# Groupoid

This is a variation of group|Find other variations of group | Read a survey article on varying group

## Definition

### Definition in terms of categories

A groupoid is a (locally small) category where every morphism is invertible.

### Definition in basic terms

A groupoid is the following:

• A collection $X$ of points.
• A collection $P$ of paths $f$, with two maps $s:P \to X$ and $t:P \to X$, termed the source and terminus maps. Denote by $P(x,y)$ the paths with source $x$ and terminus $y$.
• For points $x,y,z \in X$, a map $\circ : P(y,z) \times P(x,y) \to P(x,z)$.

satisfying the following:

• Associativity: For every $x,y,z,w \in X$, and every $f \in P(x,y), g \in P(y,z), h \in P(z,w)$, $h \circ (g \circ f) = (h \circ g) \circ f$.
• Identity element: For every $x \in X$, there exists a map $e_x \in P(x,x)$ such that $e_x \circ f = f$ for all $f$ with $t(f) = x$, and $f \circ e_x = f$ for all $f$ with $s(f) = x$.
• Inverses: For every $f \in P(x,y)$, there exists a $g \in P(y,x)$ such that $f \circ g = e_y$ and $g \circ f = e_x$. Such a $g$ is denoted by $f^{-1}$.

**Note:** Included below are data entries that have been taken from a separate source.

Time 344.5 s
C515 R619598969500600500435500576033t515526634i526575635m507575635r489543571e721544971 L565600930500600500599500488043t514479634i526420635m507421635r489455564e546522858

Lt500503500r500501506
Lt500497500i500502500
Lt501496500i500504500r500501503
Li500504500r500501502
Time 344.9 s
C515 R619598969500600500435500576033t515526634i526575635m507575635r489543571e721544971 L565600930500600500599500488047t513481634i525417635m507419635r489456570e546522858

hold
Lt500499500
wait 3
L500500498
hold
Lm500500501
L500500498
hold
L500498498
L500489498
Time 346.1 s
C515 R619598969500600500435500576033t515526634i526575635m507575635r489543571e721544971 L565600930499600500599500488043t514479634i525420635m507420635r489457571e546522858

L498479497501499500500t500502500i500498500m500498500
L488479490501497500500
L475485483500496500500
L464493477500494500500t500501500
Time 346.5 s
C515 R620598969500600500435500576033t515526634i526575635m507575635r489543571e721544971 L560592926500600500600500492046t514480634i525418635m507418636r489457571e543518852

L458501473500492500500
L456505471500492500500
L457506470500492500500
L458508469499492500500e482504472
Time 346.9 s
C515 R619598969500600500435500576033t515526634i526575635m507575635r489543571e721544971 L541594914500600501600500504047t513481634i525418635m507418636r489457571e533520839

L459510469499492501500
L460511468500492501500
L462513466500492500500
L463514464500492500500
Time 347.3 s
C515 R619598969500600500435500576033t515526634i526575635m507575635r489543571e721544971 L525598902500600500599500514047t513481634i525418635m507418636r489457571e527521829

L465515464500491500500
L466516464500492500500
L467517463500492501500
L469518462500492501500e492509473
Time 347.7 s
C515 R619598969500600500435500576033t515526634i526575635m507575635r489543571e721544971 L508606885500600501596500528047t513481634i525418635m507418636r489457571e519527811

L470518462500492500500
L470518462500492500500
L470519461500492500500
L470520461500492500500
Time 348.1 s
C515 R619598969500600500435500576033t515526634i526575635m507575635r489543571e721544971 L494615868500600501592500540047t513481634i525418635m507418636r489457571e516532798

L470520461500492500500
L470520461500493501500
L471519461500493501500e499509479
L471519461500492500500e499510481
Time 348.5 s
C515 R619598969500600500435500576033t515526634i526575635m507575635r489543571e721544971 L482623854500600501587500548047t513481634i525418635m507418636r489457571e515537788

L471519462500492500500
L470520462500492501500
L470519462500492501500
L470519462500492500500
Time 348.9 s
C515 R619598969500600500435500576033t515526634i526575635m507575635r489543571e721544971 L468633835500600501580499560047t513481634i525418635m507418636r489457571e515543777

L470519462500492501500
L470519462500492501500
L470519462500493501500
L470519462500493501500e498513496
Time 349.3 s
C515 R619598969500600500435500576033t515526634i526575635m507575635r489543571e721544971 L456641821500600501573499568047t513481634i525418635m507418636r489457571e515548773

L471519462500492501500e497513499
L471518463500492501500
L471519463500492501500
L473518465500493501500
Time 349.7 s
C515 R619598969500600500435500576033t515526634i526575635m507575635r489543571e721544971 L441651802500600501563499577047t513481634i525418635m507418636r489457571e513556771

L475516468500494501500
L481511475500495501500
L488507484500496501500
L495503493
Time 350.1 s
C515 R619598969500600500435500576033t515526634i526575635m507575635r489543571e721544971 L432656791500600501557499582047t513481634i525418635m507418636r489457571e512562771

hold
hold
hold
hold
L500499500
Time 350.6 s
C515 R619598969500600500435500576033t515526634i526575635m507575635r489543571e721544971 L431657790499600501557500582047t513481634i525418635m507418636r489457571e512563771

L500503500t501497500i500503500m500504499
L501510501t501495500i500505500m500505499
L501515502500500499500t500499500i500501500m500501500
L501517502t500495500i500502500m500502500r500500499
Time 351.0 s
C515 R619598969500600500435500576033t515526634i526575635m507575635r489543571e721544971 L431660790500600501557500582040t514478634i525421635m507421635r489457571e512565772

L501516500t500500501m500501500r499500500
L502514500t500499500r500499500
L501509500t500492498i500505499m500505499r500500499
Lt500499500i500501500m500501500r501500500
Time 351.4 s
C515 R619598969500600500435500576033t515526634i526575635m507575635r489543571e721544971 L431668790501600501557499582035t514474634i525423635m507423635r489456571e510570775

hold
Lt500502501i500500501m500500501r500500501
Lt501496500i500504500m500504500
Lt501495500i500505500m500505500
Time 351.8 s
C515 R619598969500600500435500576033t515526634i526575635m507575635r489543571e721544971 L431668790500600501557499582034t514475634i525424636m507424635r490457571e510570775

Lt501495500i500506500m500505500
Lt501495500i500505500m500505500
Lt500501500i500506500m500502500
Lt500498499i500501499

### Further term:connected

A connected groupoid is a groupoid where $P(x,y)$ is nonempty for any points $x,y \in X$.

## Particular cases

• For any groupoid, the paths from any point to itself form a group under composition.
• The notion of groupoid with one point is equivalent to the notion of group, where the group is simply all the paths from that point to itself under composition.
• If there is a path from $x$ to $y$, the group of paths from $x$ to itself is isomorphic to the group of paths from $y$ to itself. Further, the isomorphism is uniquely specified up to (possibly) conjugation in the source group (or equivalently, up to conjugation in the target group).
• Building on the above, we get a homomorphism from automorphism group of connected groupoid to outer automorphism group at a point.